I She had thought that this marriage, of all marriages, would be an adventure. Not that the man himself was exactly magical to her. A little, wiry, twisted fellow, twenty years older than herself, with brown eyes and greying hair, who had come to America a scrap of a wastrel, from Holland, years ago, as a tiny boy, and from the gold-mines of the west had been kicked south into Mexico, and now was more or less rich, owning silver-mines in the wilds of the Sierra Madre: But he was still a little dynamo of energy, in spite of accidents survived, and what he had accomplished he had accomplished alone.
One of those human oddments there is no accounting for.
When she actually saw what he had accomplished, her heart quailed. Great green-covered, unbroken mountain-hills, and in the midst of the lifeless isolation, the sharp pinkish mounds of the dried mud from the silver-works. Under the nakedness of the works, the walled-in, one-storey adobe house, with its garden inside, and its deep inner verandah with tropical climbers on the sides.
And when you looked up from this shut-in flowered patio, you saw the huge pink cone of the silver-mud refuse, and the machinery of the extracting plant against heaven above. To be sure, the great wooden doors were often open.
And then she could stand outside, in the vast open world. And see great, void, tree-clad hills piling behind one another, from nowhere into nowhere.
They were green in autumn time. For the rest, pinkish, stark dry, and abstract. And in his battered Ford car her husband would take her into the dead, thrice-dead little Spanish town forgotten among the mountains.

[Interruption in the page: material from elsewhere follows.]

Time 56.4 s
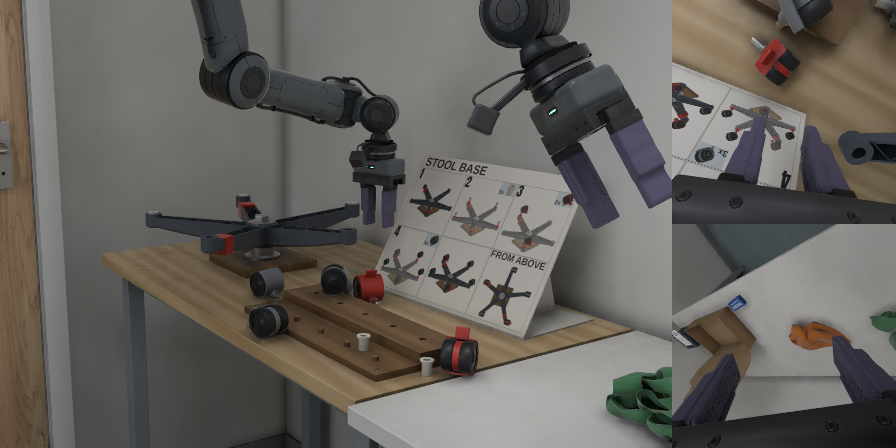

The great, sundried dead church, the dead portales, the hopeless covered market-place, where, the first time she went, she saw a dead dog lying between the meat stalls and the vegetable array, stretched out as if for ever, nobody troubling to throw it away.
Everybody feebly talking silver, and showing bits of ore. But silver was at a standstill.
The great war came and went. Silver was a dead market. Her husband's mines were closed down. But she and he lived on in the adobe house under the works, among the flowers that were never very flowery to her.
She had two children, a boy and a girl. And her eldest, the boy, was nearly ten years old before she aroused from her stupor of subjected amazement. She was now thirty-three, a large, blue-eyed, dazed woman, beginning to grow stout.Here are the top most common Arabic mtb15.comly, 5, to be exact.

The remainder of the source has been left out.